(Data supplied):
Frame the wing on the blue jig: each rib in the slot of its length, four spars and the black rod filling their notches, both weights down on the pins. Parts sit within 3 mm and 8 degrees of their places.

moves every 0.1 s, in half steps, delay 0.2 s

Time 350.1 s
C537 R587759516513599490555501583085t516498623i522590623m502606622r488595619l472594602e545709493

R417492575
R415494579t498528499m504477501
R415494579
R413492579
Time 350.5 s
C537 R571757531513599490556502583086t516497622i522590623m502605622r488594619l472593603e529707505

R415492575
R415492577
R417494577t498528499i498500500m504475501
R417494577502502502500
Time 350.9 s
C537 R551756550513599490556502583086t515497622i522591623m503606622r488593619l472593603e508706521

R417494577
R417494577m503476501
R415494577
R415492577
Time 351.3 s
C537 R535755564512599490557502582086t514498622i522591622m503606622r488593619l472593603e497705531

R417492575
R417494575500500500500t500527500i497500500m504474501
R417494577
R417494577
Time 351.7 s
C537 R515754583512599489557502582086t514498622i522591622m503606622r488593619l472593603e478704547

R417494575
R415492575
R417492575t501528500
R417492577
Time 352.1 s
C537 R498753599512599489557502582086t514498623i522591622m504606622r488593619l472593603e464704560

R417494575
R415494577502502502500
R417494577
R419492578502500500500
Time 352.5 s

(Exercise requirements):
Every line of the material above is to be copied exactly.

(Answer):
Frame the wing on the blue jig: each rib in the slot of its length, four spars and the black rod filling their notches, both weights down on the pins. Parts sit within 3 mm and 8 degrees of their places.

moves every 0.1 s, in half steps, delay 0.2 s

Time 350.1 s
C537 R587759516513599490555501583085t516498623i522590623m502606622r488595619l472594602e545709493

R417492575
R415494579t498528499m504477501
R415494579
R413492579
Time 350.5 s
C537 R571757531513599490556502583086t516497622i522590623m502605622r488594619l472593603e529707505

R415492575
R415492577
R417494577t498528499i498500500m504475501
R417494577502502502500
Time 350.9 s
C537 R551756550513599490556502583086t515497622i522591623m503606622r488593619l472593603e508706521

R417494577
R417494577m503476501
R415494577
R415492577
Time 351.3 s
C537 R535755564512599490557502582086t514498622i522591622m503606622r488593619l472593603e497705531

R417492575
R417494575500500500500t500527500i497500500m504474501
R417494577
R417494577
Time 351.7 s
C537 R515754583512599489557502582086t514498622i522591622m503606622r488593619l472593603e478704547

R417494575
R415492575
R417492575t501528500
R417492577
Time 352.1 s
C537 R498753599512599489557502582086t514498623i522591622m504606622r488593619l472593603e464704560

R417494575
R415494577502502502500
R417494577
R419492578502500500500
Time 352.5 s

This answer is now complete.